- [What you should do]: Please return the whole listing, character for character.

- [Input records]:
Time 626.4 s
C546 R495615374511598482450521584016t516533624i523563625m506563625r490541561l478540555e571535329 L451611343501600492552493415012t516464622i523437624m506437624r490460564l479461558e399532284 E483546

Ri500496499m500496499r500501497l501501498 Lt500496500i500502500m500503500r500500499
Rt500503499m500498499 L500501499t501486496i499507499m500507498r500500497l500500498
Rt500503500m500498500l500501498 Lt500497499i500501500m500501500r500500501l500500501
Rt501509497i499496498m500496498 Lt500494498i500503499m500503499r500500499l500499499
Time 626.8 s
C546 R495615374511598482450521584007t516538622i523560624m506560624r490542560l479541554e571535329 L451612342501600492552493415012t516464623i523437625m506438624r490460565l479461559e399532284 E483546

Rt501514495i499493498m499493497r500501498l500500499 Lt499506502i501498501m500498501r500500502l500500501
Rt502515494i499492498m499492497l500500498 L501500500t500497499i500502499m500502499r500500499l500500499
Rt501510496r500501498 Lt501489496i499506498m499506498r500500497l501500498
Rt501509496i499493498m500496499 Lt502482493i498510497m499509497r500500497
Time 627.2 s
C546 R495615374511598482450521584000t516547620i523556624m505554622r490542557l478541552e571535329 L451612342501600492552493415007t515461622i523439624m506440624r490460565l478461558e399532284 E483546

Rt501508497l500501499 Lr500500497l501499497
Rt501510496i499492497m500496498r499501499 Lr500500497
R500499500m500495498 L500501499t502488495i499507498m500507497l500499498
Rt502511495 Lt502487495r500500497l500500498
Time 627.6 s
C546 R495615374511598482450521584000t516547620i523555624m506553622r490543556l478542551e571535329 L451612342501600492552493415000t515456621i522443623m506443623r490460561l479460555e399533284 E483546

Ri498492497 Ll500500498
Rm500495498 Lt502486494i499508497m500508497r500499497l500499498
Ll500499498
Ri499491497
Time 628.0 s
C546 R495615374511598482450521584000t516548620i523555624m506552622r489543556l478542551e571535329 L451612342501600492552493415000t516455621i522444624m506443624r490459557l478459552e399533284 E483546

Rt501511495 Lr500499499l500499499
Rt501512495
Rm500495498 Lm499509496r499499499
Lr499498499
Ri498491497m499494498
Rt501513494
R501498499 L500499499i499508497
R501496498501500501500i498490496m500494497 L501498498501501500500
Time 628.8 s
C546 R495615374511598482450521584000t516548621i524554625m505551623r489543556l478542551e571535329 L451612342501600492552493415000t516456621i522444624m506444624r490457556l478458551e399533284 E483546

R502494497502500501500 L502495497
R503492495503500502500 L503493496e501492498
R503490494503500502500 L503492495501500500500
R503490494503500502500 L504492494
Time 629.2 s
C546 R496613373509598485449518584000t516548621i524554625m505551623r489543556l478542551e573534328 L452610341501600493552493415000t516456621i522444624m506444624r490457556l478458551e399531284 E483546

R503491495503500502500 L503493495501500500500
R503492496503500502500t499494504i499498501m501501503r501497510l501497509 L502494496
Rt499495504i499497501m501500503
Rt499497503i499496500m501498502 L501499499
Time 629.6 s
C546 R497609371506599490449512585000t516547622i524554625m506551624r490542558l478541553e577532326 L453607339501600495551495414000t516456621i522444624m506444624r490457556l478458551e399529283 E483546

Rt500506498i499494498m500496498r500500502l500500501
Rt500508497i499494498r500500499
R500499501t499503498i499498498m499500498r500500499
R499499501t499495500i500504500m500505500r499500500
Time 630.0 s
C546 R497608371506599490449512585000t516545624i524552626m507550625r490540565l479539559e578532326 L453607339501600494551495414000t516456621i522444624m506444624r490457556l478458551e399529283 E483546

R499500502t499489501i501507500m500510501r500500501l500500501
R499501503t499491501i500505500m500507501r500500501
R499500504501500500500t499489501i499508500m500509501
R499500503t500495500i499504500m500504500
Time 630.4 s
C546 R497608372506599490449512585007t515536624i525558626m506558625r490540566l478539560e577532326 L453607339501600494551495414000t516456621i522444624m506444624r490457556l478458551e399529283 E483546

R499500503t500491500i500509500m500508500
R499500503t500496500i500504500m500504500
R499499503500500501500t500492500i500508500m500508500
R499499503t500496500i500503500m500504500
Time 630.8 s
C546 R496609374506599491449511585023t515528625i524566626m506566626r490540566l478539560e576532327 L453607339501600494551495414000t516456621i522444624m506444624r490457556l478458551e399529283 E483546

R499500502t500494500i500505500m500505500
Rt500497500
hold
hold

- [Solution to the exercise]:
Time 626.4 s
C546 R495615374511598482450521584016t516533624i523563625m506563625r490541561l478540555e571535329 L451611343501600492552493415012t516464622i523437624m506437624r490460564l479461558e399532284 E483546

Ri500496499m500496499r500501497l501501498 Lt500496500i500502500m500503500r500500499
Rt500503499m500498499 L500501499t501486496i499507499m500507498r500500497l500500498
Rt500503500m500498500l500501498 Lt500497499i500501500m500501500r500500501l500500501
Rt501509497i499496498m500496498 Lt500494498i500503499m500503499r500500499l500499499
Time 626.8 s
C546 R495615374511598482450521584007t516538622i523560624m506560624r490542560l479541554e571535329 L451612342501600492552493415012t516464623i523437625m506438624r490460565l479461559e399532284 E483546

Rt501514495i499493498m499493497r500501498l500500499 Lt499506502i501498501m500498501r500500502l500500501
Rt502515494i499492498m499492497l500500498 L501500500t500497499i500502499m500502499r500500499l500500499
Rt501510496r500501498 Lt501489496i499506498m499506498r500500497l501500498
Rt501509496i499493498m500496499 Lt502482493i498510497m499509497r500500497
Time 627.2 s
C546 R495615374511598482450521584000t516547620i523556624m505554622r490542557l478541552e571535329 L451612342501600492552493415007t515461622i523439624m506440624r490460565l478461558e399532284 E483546

Rt501508497l500501499 Lr500500497l501499497
Rt501510496i499492497m500496498r499501499 Lr500500497
R500499500m500495498 L500501499t502488495i499507498m500507497l500499498
Rt502511495 Lt502487495r500500497l500500498
Time 627.6 s
C546 R495615374511598482450521584000t516547620i523555624m506553622r490543556l478542551e571535329 L451612342501600492552493415000t515456621i522443623m506443623r490460561l479460555e399533284 E483546

Ri498492497 Ll500500498
Rm500495498 Lt502486494i499508497m500508497r500499497l500499498
Ll500499498
Ri499491497
Time 628.0 s
C546 R495615374511598482450521584000t516548620i523555624m506552622r489543556l478542551e571535329 L451612342501600492552493415000t516455621i522444624m506443624r490459557l478459552e399533284 E483546

Rt501511495 Lr500499499l500499499
Rt501512495
Rm500495498 Lm499509496r499499499
Lr499498499
Ri498491497m499494498
Rt501513494
R501498499 L500499499i499508497
R501496498501500501500i498490496m500494497 L501498498501501500500
Time 628.8 s
C546 R495615374511598482450521584000t516548621i524554625m505551623r489543556l478542551e571535329 L451612342501600492552493415000t516456621i522444624m506444624r490457556l478458551e399533284 E483546

R502494497502500501500 L502495497
R503492495503500502500 L503493496e501492498
R503490494503500502500 L503492495501500500500
R503490494503500502500 L504492494
Time 629.2 s
C546 R496613373509598485449518584000t516548621i524554625m505551623r489543556l478542551e573534328 L452610341501600493552493415000t516456621i522444624m506444624r490457556l478458551e399531284 E483546

R503491495503500502500 L503493495501500500500
R503492496503500502500t499494504i499498501m501501503r501497510l501497509 L502494496
Rt499495504i499497501m501500503
Rt499497503i499496500m501498502 L501499499
Time 629.6 s
C546 R497609371506599490449512585000t516547622i524554625m506551624r490542558l478541553e577532326 L453607339501600495551495414000t516456621i522444624m506444624r490457556l478458551e399529283 E483546

Rt500506498i499494498m500496498r500500502l500500501
Rt500508497i499494498r500500499
R500499501t499503498i499498498m499500498r500500499
R499499501t499495500i500504500m500505500r499500500
Time 630.0 s
C546 R497608371506599490449512585000t516545624i524552626m507550625r490540565l479539559e578532326 L453607339501600494551495414000t516456621i522444624m506444624r490457556l478458551e399529283 E483546

R499500502t499489501i501507500m500510501r500500501l500500501
R499501503t499491501i500505500m500507501r500500501
R499500504501500500500t499489501i499508500m500509501
R499500503t500495500i499504500m500504500
Time 630.4 s
C546 R497608372506599490449512585007t515536624i525558626m506558625r490540566l478539560e577532326 L453607339501600494551495414000t516456621i522444624m506444624r490457556l478458551e399529283 E483546

R499500503t500491500i500509500m500508500
R499500503t500496500i500504500m500504500
R499499503500500501500t500492500i500508500m500508500
R499499503t500496500i500503500m500504500
Time 630.8 s
C546 R496609374506599491449511585023t515528625i524566626m506566626r490540566l478539560e576532327 L453607339501600494551495414000t516456621i522444624m506444624r490457556l478458551e399529283 E483546

R499500502t500494500i500505500m500505500
Rt500497500
hold
hold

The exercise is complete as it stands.